Глядя на него исподлобья, Добраницкий поднялся на ноги.

– Садись. – Балабуха с грохотом подвинул к нему стул. Август боком опустился на сиденье. Его щегольской костюм был весь в пыли.

– Между прочим, – сказал он сердито, – я потомственный шляхтич и протестую против такого обхождения. Я ведь могу и на дуэль за него вызвать.

Проигнорировав его слова, Владимир спросил у Балабухи:

– Ну, что?

Тот прочистил горло и обстоятельно доложил о том, как он следил за Добраницким в этот день (как, впрочем, и в четыре предыдущих) и чем именно завершилась его слежка.

– Ладно, – сказал Владимир. – Теперь ты, Август.

Добраницкий насупился.

– Что я должен рассказывать?

– Все, – спокойно произнес Владимир, хотя жилка на его виске нервно подрагивала. – С самого начала.

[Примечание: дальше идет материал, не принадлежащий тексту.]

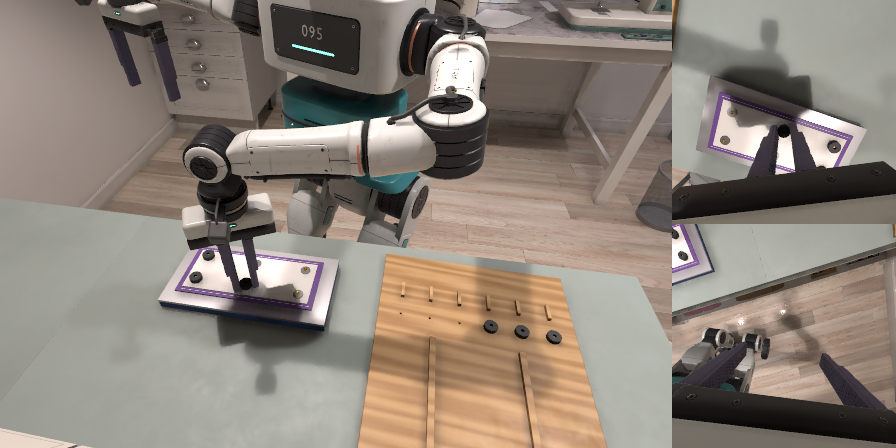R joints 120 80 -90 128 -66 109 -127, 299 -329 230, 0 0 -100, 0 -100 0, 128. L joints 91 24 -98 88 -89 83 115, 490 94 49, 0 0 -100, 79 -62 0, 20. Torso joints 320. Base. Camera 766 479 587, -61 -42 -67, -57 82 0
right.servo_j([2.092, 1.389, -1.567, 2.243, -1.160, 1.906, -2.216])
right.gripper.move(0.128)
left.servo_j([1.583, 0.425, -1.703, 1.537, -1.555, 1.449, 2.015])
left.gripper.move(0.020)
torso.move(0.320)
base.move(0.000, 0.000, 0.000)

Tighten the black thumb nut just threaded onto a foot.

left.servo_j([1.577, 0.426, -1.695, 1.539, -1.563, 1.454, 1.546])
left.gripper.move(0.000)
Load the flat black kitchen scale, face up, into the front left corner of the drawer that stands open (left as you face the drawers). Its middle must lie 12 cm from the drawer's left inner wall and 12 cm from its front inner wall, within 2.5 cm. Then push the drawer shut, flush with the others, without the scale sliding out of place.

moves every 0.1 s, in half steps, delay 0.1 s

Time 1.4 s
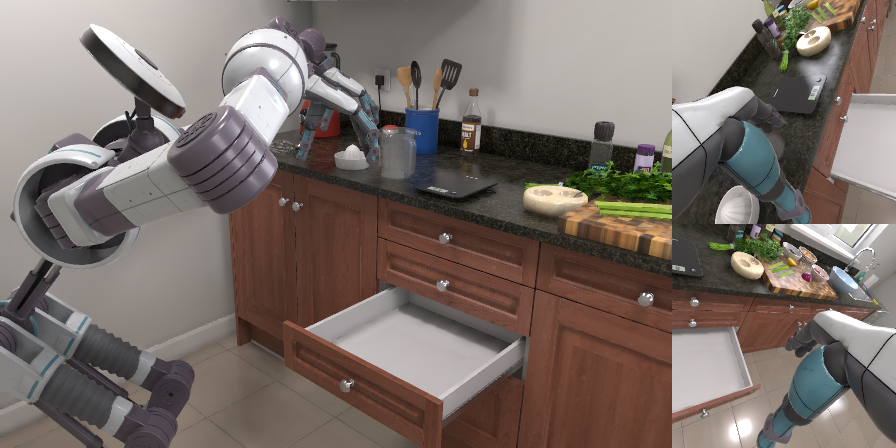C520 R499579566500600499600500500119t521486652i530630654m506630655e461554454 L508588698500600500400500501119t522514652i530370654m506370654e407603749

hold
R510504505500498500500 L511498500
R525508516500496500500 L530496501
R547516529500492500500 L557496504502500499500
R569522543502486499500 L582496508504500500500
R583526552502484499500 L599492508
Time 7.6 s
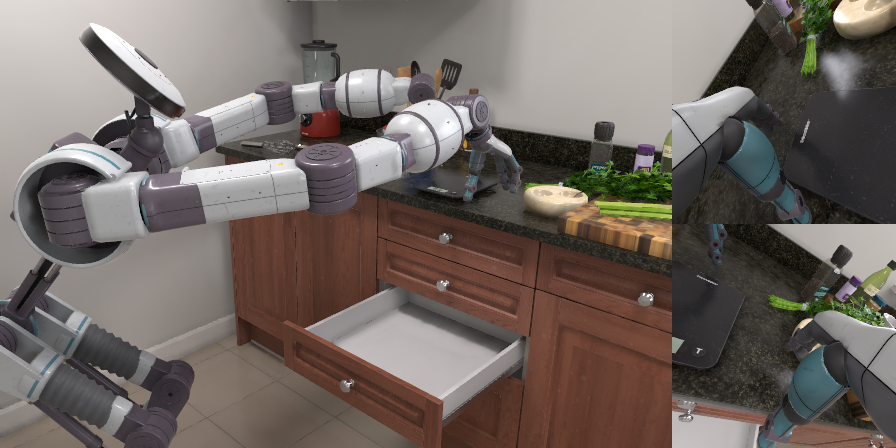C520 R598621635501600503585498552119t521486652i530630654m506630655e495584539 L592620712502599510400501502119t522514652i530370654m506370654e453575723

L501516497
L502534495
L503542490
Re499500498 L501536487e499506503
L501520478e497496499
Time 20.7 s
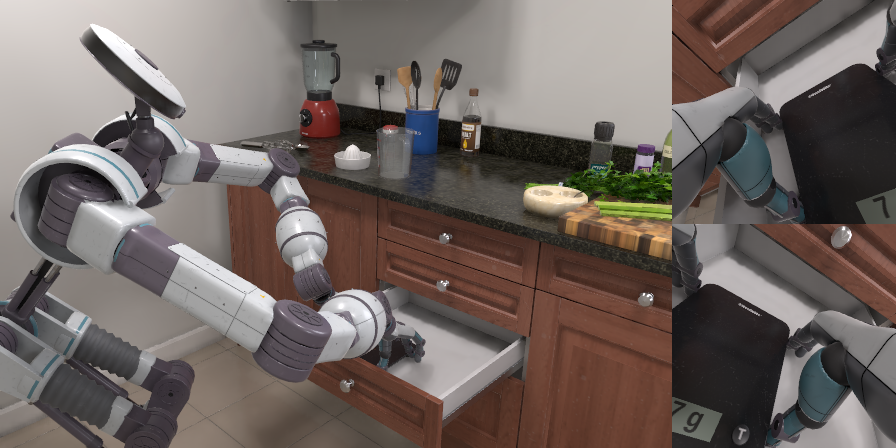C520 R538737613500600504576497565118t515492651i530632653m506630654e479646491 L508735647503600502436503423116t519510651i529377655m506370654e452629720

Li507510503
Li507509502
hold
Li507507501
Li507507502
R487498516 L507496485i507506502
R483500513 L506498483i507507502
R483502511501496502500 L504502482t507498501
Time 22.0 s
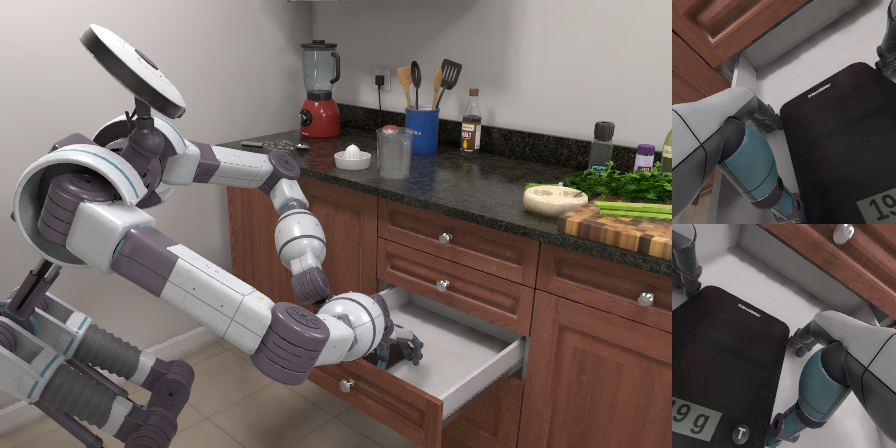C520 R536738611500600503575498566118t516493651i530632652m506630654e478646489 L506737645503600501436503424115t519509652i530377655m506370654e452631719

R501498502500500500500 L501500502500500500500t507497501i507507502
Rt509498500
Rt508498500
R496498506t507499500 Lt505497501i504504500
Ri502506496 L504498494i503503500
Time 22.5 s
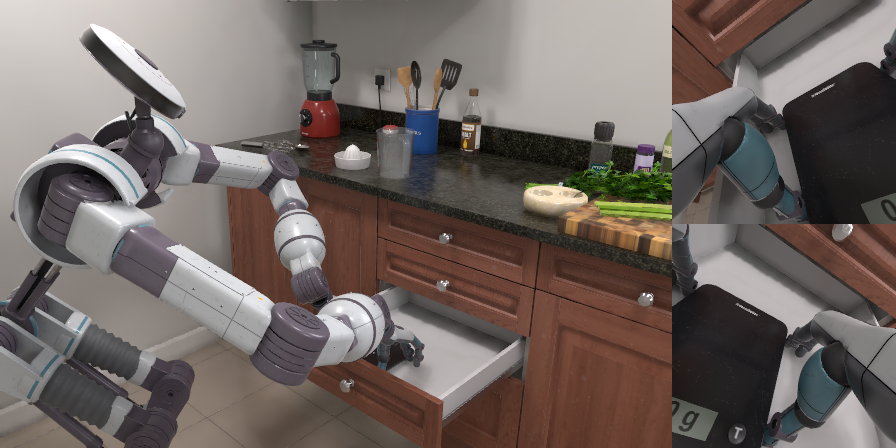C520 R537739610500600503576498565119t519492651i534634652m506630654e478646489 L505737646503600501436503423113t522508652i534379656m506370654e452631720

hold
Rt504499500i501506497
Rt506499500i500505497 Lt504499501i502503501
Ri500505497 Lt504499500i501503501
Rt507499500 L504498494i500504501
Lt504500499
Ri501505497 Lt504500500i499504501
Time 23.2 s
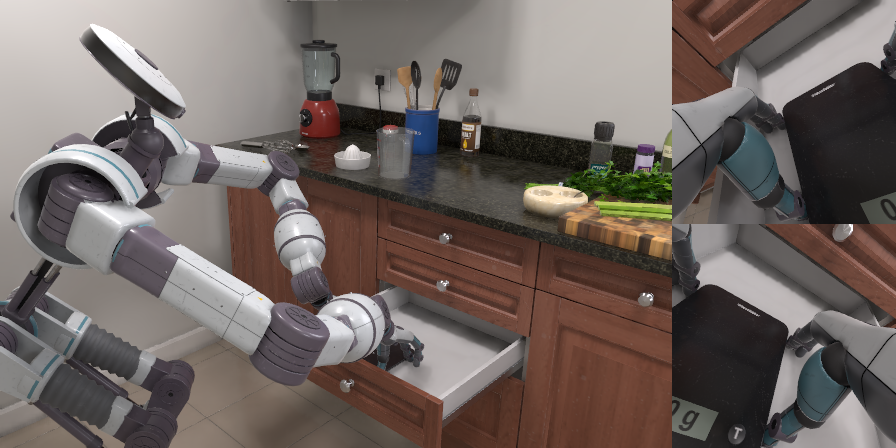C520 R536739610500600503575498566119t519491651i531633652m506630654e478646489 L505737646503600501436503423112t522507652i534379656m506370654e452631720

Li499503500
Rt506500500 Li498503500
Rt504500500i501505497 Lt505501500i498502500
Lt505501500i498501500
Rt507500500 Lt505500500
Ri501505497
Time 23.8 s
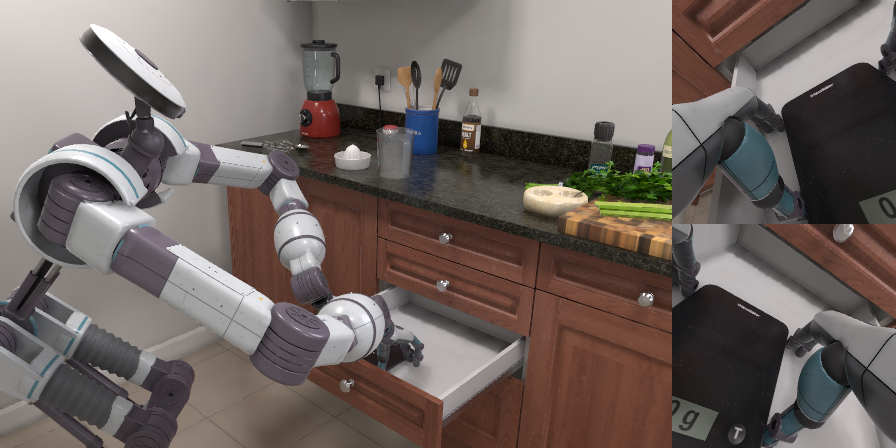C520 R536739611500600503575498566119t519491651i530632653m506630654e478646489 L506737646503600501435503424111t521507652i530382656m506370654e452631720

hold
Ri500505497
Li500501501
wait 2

Август помялся и начал говорить.

Некоторое время тому назад он находился в игорном доме, где спустил все деньги. Он как раз подумывал, без особой охоты, как ему поступить – заложить часы, оставшиеся от матушки, или попросить в долг у друзей, – когда кто-то неожиданно положил ему на плечо руку. Август поглядел на нее и увидел, что на ней не хватает трех пальцев. Затрепетав, он вскочил с места, но Иоганн Ферзен, неведомо как оказавшийся рядом с ним, принудил его сесть на место.

– Так его действительно зовут Ферзен? – поморщился Владимир. – Ладно, это не столь важно. Что именно он тебе сказал?

От офицеров не укрылось, что Добраницкий замялся и, прежде чем ответить, покосился на здоровенные лапищи Балабухи.

– Если ты скажешь нам всю правду, он тебя не тронет, – пообещал Гиацинтов. – Ферзен тебе что-то предложил? Что именно?

– Он предложил мне деньги, – ответил Август. – Правда, не сразу. Сначала он сказал, что ему известно, что я поляк, и что он горячо сочувствует польскому стремлению освободиться от российского узурпатора.

…Пристально глядя в лицо своему собеседнику, Ферзен предположил, что, как истинный польский патриот, тот не может быть на одной стороне с русскими.

– Ведь вы согласны, милостивый государь, что император Николай – тиран и мерзавец?